RLHF(Reinforcement Learning from Human Feedback)
Training method where humans rank model outputs and the model learns to prefer higher-ranked behaviour. Largely responsible for ChatGPT-style helpfulness.
LoRA(Low-Rank Adaptation)
Fine-tuning method that updates only small adapter matrices instead of all weights. Lets you fine-tune a 70B model on a 4090; the resulting LoRA is a few hundred MB that can be merged or loaded at runtime.

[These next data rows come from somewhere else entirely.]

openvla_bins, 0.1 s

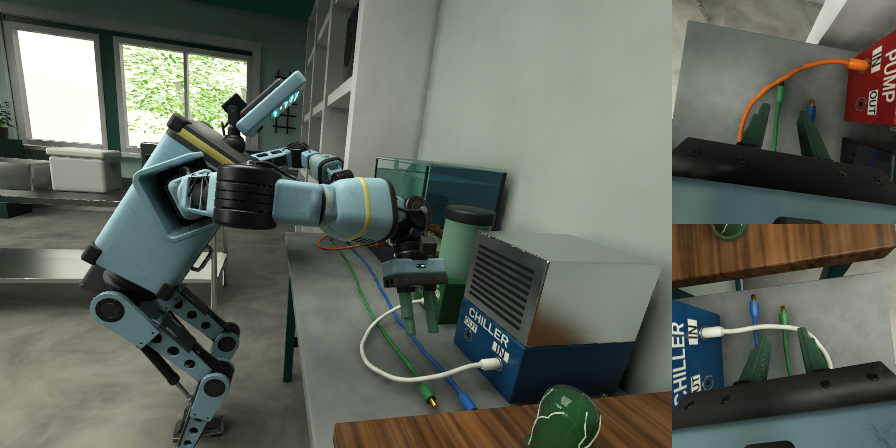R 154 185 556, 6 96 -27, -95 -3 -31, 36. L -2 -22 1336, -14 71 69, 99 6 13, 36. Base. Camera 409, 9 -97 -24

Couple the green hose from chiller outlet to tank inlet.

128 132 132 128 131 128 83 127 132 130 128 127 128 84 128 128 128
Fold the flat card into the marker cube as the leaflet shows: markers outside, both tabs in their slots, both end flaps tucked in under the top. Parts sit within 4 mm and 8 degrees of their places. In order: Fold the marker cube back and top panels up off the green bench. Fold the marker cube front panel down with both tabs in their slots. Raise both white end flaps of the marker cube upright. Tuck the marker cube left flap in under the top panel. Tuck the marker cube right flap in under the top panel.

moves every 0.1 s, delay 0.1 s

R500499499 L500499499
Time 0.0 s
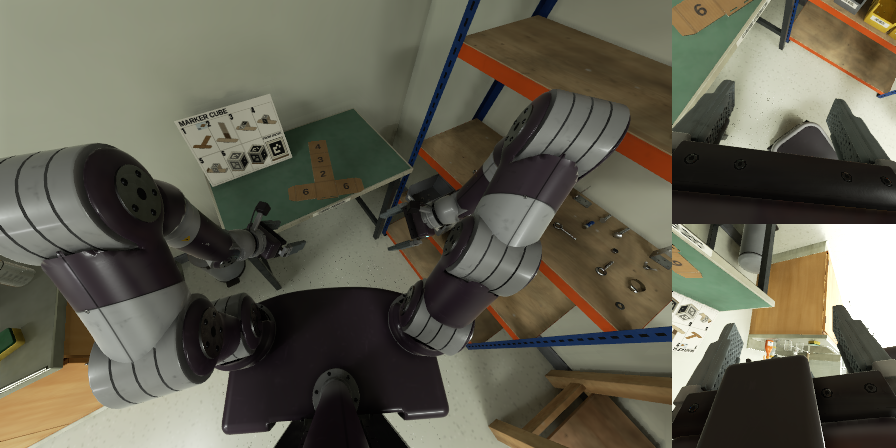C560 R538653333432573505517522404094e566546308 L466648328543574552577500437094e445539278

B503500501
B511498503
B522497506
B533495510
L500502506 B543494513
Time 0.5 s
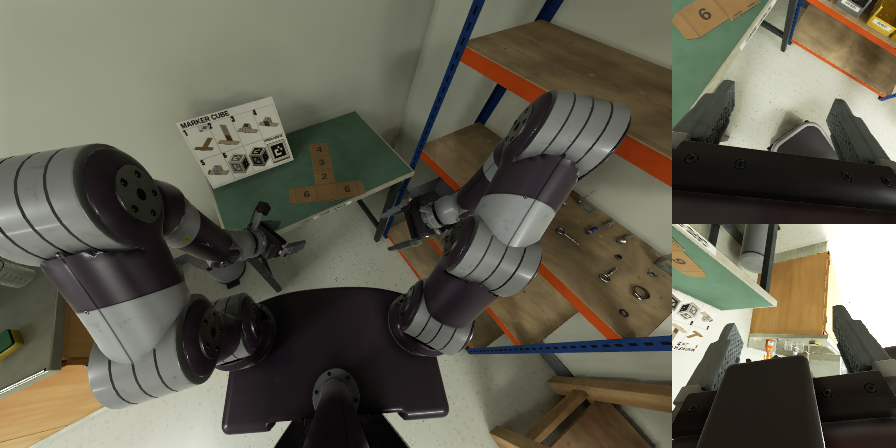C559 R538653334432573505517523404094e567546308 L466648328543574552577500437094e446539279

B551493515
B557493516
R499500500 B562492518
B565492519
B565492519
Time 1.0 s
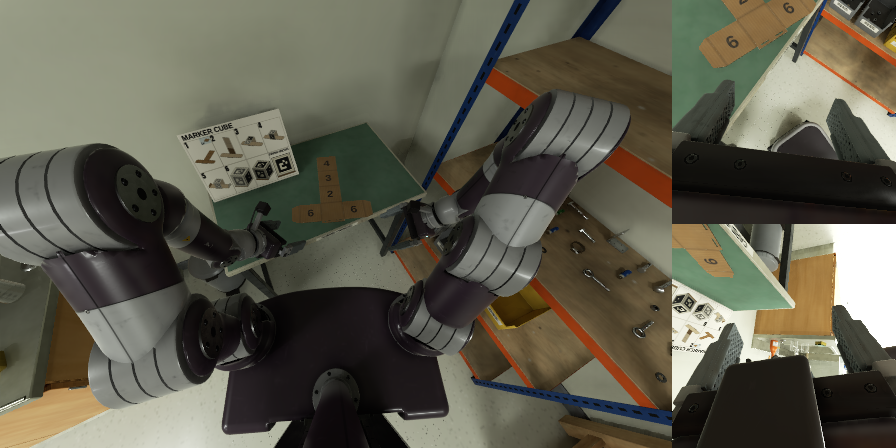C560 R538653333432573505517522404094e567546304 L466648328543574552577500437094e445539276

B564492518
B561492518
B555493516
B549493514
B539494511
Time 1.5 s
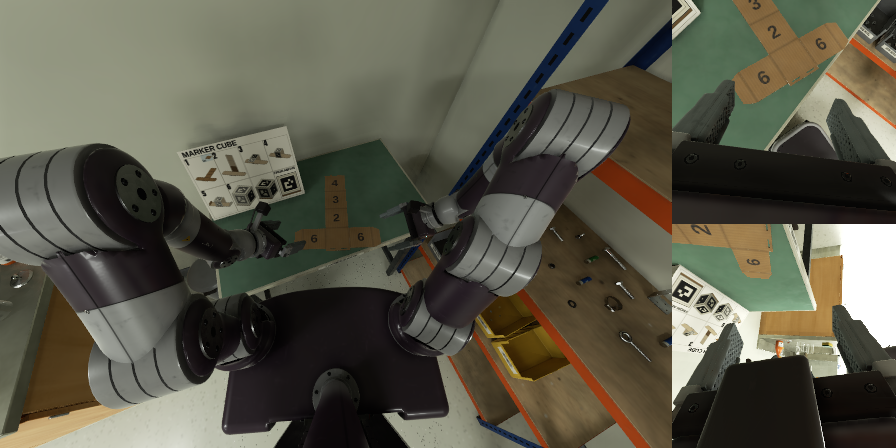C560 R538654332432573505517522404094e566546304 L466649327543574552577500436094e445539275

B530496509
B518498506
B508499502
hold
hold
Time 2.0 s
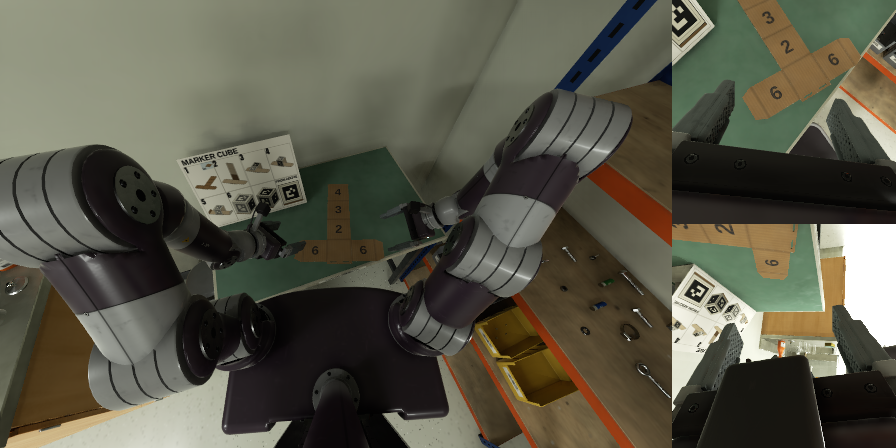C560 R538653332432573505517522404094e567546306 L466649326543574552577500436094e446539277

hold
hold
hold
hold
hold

Open source vs open weights
OSI 'open source' requires no field-of-use restrictions. Llama, Gemma and Qwen 72B don't qualify — they're 'open weights' or 'source-available'. Apache 2.0 and MIT models (Mistral, DeepSeek R1, Phi-4) are genuinely open source.
Reasoning model
Model trained to generate long internal chains-of-thought before answering. Trades latency for accuracy. Open examples: DeepSeek R1, QwQ. Closed examples: OpenAI o1, o3.